National Review's List of the Top 100 Nonfiction Books of the 20th Century

    For the power of Man to make himself what he pleases means, as we have seen, the power of some
    men to make other men what they please.
        -C.S. Lewis, The Abolition of Man

Undoubtedly, people (at least kids) will be reading The Chronicles of Narnia (see Orrin's review) for years to come.  And The Screwtape Letters (see Orrin's review) are also likely to last, if for no other reason than that they are very funny.  Though folks aren't terribly likely to make the connection to the historical person, the character C.S. Lewis will even live on thanks to the movie Shadowlands.  But the work for which he really deserves to be remembered is this short trio of lectures ostensibly on education.

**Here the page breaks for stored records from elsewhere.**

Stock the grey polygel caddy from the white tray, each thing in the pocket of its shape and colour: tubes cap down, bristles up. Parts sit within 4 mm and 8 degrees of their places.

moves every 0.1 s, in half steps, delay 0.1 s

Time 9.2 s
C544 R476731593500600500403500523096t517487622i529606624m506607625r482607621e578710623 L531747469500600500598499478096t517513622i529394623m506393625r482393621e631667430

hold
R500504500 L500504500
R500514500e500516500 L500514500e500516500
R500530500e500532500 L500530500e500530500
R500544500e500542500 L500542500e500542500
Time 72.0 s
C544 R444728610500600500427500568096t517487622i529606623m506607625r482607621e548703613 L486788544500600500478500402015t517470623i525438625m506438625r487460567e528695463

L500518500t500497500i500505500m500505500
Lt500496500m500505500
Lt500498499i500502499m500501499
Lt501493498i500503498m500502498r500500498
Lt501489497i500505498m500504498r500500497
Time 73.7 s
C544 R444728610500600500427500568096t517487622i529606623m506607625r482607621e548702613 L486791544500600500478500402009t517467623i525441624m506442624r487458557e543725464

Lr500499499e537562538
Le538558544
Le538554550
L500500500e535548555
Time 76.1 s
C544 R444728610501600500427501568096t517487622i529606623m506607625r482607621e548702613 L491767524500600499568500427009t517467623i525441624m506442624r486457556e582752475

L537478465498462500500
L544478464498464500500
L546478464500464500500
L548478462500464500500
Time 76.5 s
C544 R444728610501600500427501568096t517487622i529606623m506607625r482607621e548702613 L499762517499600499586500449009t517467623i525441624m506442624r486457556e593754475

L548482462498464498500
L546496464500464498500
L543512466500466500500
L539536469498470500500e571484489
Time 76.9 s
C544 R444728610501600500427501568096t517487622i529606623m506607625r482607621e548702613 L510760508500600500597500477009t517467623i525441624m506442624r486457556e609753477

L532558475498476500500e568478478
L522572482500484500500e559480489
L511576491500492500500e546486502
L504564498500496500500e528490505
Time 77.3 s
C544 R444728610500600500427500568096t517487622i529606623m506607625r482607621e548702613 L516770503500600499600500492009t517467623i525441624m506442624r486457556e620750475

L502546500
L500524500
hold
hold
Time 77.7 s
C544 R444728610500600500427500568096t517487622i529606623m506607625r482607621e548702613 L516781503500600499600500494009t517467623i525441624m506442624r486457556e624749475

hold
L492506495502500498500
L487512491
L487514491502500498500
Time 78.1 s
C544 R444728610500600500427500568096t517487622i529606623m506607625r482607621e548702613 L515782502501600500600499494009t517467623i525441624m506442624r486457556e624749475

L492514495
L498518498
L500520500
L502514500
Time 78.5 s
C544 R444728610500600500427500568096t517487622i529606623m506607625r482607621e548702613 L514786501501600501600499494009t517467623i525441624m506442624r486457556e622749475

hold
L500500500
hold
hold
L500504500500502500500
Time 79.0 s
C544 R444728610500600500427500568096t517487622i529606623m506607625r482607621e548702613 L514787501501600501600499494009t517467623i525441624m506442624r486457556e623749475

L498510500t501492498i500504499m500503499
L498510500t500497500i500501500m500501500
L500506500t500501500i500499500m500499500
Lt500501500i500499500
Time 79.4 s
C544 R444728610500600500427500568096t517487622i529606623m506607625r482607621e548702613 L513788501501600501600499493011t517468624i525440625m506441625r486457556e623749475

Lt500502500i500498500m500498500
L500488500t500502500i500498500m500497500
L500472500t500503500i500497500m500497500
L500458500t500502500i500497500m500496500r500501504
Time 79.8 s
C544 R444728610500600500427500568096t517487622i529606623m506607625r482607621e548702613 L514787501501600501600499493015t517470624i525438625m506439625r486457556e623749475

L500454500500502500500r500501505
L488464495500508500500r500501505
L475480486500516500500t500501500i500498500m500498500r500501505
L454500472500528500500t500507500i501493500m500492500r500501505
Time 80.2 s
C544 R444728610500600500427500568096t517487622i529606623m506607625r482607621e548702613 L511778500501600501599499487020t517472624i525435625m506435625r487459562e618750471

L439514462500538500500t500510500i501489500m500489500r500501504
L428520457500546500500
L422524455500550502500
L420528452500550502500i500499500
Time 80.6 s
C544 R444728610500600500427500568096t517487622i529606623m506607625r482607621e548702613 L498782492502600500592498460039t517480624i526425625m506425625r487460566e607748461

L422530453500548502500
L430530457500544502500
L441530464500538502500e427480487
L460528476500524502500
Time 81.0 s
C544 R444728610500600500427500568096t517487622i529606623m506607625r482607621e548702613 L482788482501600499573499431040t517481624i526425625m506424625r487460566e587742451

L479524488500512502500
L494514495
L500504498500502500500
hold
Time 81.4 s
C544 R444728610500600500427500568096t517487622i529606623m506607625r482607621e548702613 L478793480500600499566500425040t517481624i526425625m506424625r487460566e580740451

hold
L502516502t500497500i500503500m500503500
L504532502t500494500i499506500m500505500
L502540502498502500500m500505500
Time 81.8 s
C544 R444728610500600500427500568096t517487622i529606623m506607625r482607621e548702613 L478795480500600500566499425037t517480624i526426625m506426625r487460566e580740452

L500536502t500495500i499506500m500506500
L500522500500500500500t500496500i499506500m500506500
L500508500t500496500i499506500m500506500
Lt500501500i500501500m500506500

In the first lecture, Men Without Chests, he  takes as his starting point a deceptively simple reference to The Green Book, an English textbook used in Britain's upper form schools:

    In their second chapter Gaius and Titius quote the well-known story of Coleridge at the waterfall.
    You remember that there were two tourists present: that one called it 'sublime' and the other 'pretty':
    and that Coleridge mentally endorsed the first judgement and rejected the second with disgust.
    Gaius and Titius comments as follows: 'When the man said That is sublime, he appeared to be
    making a remark about the waterfall. ... Actually ... he was not making a remark about the
    waterfall, but a remark about his own feelings.  What he was saying was really I have feelings
    associated in my mind with the word "Sublime," or shortly, I have sublime feelings.'  Here are a
    good many deep questions settled in a pretty summary fashion.  But the authors are not yet
    finished.  They add: 'This confusion is continually present in language as we use it.  We appear to
    be saying something very important about something: and actually we are only saying about our
    own feelings.'

I say deceptive because for those of us who were brought up using such texts, it is easy to miss the insidious nature of the distinction its authors draw.  But as Lewis points out:

    The schoolboy who reads this passage in The Green Book will believe two propositions: firstly, that
    all sentences containing a predicate of value are statements about the emotional state of the speaker,
    and, secondly, that all such statements are unimportant.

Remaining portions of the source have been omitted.